Benchmark #1; Deciding we will scale down a giraffe. In this benchmark, we decided that we will scale down a twenty food giraffe to two feet. We told our teacher that we will scale it down by one tenth. We also had to chose how we will present this. We chose to present it on a black poster board and we would make the to scale giraffe with push-pins and connect them with yarn.

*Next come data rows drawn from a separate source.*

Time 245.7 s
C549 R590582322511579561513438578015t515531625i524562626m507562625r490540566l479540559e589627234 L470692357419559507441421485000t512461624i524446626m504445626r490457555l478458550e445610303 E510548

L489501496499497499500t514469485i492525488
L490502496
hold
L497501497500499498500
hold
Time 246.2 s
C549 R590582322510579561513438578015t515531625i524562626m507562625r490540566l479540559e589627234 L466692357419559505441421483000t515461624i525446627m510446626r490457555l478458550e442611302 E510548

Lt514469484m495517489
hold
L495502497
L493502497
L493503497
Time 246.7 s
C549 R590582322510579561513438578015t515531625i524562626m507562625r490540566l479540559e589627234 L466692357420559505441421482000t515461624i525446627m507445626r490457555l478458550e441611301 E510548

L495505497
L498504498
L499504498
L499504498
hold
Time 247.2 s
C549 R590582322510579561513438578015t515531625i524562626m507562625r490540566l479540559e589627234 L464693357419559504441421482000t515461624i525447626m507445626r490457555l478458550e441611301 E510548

Benchmark #2; Figuring out the measurements. In this benchmark, we had to do the math and figure out how to accurately scale down a giraffe from twenty feet to two. First, we had to figure out how long each part of the body was. The whole giraffe is two hundred forty inches. The legs are 96 inches, the body is 36 inches, the neck is 96 inches, and the head is 12 inches. We multiplied each number by 1/10 to get the size of the smaller giraffe. After we did that we got all our measurements; the whole giraffe is now 24 inches, legs are now 9.6 inches, body is 3.6 inches, neck is 9.6 inches, and the head is now 1.2 inches. As reference, the picture to the left is our actual math that we turned in. Benchmark #3; Final Draft. In this benchmark, we had to create our actual two foot giraffe. We started by drawing it out onto the poster board. After we drew all the body parts to scale, we used almost one hundred push-pins to outline the drawing. Then, we used yarn to connect them and finish our final exhibition draft. The picture down below is our final draft.
Reflection
During this project I faced many successes and challenges. I faced challenges in areas such as deciding what to scale, what factor to scale it to, how to make it look professional and more. One challenge that really stuck out to was figuring out how to create our final draft. To not run into this challenge, I think I could have thought the idea thoroughly at the very beginning of the project. First, we wanted to just draw our giraffe onto a poster board, but we didn't think it was professional enough. It took us multiple drafts to come up with our final idea, but we got there and I am proud for over coming that challenge. One success that I had was the math behind it. I felt very proud when we accomplished the math and it was all correct. The Habits of a Mathematician came in handy for this project. I feel like I used "Collaborate and Listen" and "Be Confident, Patient, and Persistent". My partner and I had to collaborate and consider each others ideas to make many final decisions on our piece. I feel like I was confident, patient, and persistent during this project for a few reasons. I believe this because we had many drafts of our project, and it took lots of time to feel confident with the piece that we turned in. This project taught me math skills and skills that I will use in next projects. My number one take away skill is to never give up.I realized that no matter how difficult a project gets you can always keep trying and make it better. I thought that we could not make our final draft look professional enough, but with endless amounts of effort it was possible. I will definitely use this skill in my next project because I now know that my project can always be improved if I do not love it.